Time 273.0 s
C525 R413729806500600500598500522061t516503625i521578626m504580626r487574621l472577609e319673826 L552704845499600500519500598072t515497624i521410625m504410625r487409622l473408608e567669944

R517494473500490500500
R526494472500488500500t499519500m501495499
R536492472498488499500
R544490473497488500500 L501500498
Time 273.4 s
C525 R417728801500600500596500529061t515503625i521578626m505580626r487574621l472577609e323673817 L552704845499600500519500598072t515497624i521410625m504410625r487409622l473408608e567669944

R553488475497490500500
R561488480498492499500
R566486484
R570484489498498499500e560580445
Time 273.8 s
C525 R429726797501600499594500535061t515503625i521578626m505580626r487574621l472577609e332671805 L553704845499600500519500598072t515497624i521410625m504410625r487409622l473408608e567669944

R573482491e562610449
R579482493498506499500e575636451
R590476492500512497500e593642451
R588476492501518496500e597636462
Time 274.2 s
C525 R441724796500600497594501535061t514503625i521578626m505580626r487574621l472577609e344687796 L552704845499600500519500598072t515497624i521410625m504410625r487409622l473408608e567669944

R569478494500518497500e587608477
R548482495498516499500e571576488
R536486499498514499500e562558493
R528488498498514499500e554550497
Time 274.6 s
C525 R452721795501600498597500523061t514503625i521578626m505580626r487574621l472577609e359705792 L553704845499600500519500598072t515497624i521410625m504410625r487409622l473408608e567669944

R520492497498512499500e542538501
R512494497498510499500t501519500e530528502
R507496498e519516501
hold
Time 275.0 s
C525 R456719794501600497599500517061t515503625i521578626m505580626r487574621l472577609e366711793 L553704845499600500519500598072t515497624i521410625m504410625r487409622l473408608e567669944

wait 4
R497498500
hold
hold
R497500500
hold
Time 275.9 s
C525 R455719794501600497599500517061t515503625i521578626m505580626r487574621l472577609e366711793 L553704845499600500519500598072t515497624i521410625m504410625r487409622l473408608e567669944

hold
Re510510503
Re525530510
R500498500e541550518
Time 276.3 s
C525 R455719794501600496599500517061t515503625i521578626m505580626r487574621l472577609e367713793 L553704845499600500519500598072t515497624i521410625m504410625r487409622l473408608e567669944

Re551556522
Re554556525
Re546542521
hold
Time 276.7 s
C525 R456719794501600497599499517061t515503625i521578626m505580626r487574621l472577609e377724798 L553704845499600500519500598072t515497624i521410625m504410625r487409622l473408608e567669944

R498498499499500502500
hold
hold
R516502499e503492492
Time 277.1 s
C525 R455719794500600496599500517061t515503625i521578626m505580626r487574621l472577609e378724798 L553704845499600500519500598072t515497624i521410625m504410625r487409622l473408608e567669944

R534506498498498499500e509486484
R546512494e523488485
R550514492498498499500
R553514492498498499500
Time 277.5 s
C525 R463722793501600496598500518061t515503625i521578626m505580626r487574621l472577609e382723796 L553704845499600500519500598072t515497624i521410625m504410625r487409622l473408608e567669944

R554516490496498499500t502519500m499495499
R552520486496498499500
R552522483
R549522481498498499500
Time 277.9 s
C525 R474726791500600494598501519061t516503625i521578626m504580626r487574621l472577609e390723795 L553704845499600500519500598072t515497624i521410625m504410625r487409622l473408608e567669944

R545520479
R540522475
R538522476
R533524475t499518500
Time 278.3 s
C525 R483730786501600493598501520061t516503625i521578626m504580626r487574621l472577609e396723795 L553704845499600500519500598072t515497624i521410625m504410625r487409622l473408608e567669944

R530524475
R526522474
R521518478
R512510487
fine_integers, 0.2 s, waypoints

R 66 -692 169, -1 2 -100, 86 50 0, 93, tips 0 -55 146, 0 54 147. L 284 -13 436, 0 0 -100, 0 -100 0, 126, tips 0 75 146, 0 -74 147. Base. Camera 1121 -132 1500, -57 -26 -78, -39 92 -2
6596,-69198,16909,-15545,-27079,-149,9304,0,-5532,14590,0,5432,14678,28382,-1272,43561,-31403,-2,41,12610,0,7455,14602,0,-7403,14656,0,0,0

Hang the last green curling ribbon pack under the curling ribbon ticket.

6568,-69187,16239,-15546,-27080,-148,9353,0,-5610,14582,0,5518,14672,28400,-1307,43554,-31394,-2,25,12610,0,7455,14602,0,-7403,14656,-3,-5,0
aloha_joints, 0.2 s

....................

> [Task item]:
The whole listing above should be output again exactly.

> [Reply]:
Time 273.0 s
C525 R413729806500600500598500522061t516503625i521578626m504580626r487574621l472577609e319673826 L552704845499600500519500598072t515497624i521410625m504410625r487409622l473408608e567669944

R517494473500490500500
R526494472500488500500t499519500m501495499
R536492472498488499500
R544490473497488500500 L501500498
Time 273.4 s
C525 R417728801500600500596500529061t515503625i521578626m505580626r487574621l472577609e323673817 L552704845499600500519500598072t515497624i521410625m504410625r487409622l473408608e567669944

R553488475497490500500
R561488480498492499500
R566486484
R570484489498498499500e560580445
Time 273.8 s
C525 R429726797501600499594500535061t515503625i521578626m505580626r487574621l472577609e332671805 L553704845499600500519500598072t515497624i521410625m504410625r487409622l473408608e567669944

R573482491e562610449
R579482493498506499500e575636451
R590476492500512497500e593642451
R588476492501518496500e597636462
Time 274.2 s
C525 R441724796500600497594501535061t514503625i521578626m505580626r487574621l472577609e344687796 L552704845499600500519500598072t515497624i521410625m504410625r487409622l473408608e567669944

R569478494500518497500e587608477
R548482495498516499500e571576488
R536486499498514499500e562558493
R528488498498514499500e554550497
Time 274.6 s
C525 R452721795501600498597500523061t514503625i521578626m505580626r487574621l472577609e359705792 L553704845499600500519500598072t515497624i521410625m504410625r487409622l473408608e567669944

R520492497498512499500e542538501
R512494497498510499500t501519500e530528502
R507496498e519516501
hold
Time 275.0 s
C525 R456719794501600497599500517061t515503625i521578626m505580626r487574621l472577609e366711793 L553704845499600500519500598072t515497624i521410625m504410625r487409622l473408608e567669944

wait 4
R497498500
hold
hold
R497500500
hold
Time 275.9 s
C525 R455719794501600497599500517061t515503625i521578626m505580626r487574621l472577609e366711793 L553704845499600500519500598072t515497624i521410625m504410625r487409622l473408608e567669944

hold
Re510510503
Re525530510
R500498500e541550518
Time 276.3 s
C525 R455719794501600496599500517061t515503625i521578626m505580626r487574621l472577609e367713793 L553704845499600500519500598072t515497624i521410625m504410625r487409622l473408608e567669944

Re551556522
Re554556525
Re546542521
hold
Time 276.7 s
C525 R456719794501600497599499517061t515503625i521578626m505580626r487574621l472577609e377724798 L553704845499600500519500598072t515497624i521410625m504410625r487409622l473408608e567669944

R498498499499500502500
hold
hold
R516502499e503492492
Time 277.1 s
C525 R455719794500600496599500517061t515503625i521578626m505580626r487574621l472577609e378724798 L553704845499600500519500598072t515497624i521410625m504410625r487409622l473408608e567669944

R534506498498498499500e509486484
R546512494e523488485
R550514492498498499500
R553514492498498499500
Time 277.5 s
C525 R463722793501600496598500518061t515503625i521578626m505580626r487574621l472577609e382723796 L553704845499600500519500598072t515497624i521410625m504410625r487409622l473408608e567669944

R554516490496498499500t502519500m499495499
R552520486496498499500
R552522483
R549522481498498499500
Time 277.9 s
C525 R474726791500600494598501519061t516503625i521578626m504580626r487574621l472577609e390723795 L553704845499600500519500598072t515497624i521410625m504410625r487409622l473408608e567669944

R545520479
R540522475
R538522476
R533524475t499518500
Time 278.3 s
C525 R483730786501600493598501520061t516503625i521578626m504580626r487574621l472577609e396723795 L553704845499600500519500598072t515497624i521410625m504410625r487409622l473408608e567669944

R530524475
R526522474
R521518478
R512510487
fine_integers, 0.2 s, waypoints

R 66 -692 169, -1 2 -100, 86 50 0, 93, tips 0 -55 146, 0 54 147. L 284 -13 436, 0 0 -100, 0 -100 0, 126, tips 0 75 146, 0 -74 147. Base. Camera 1121 -132 1500, -57 -26 -78, -39 92 -2
6596,-69198,16909,-15545,-27079,-149,9304,0,-5532,14590,0,5432,14678,28382,-1272,43561,-31403,-2,41,12610,0,7455,14602,0,-7403,14656,0,0,0

Hang the last green curling ribbon pack under the curling ribbon ticket.

6568,-69187,16239,-15546,-27080,-148,9353,0,-5610,14582,0,5518,14672,28400,-1307,43554,-31394,-2,25,12610,0,7455,14602,0,-7403,14656,-3,-5,0
aloha_joints, 0.2 s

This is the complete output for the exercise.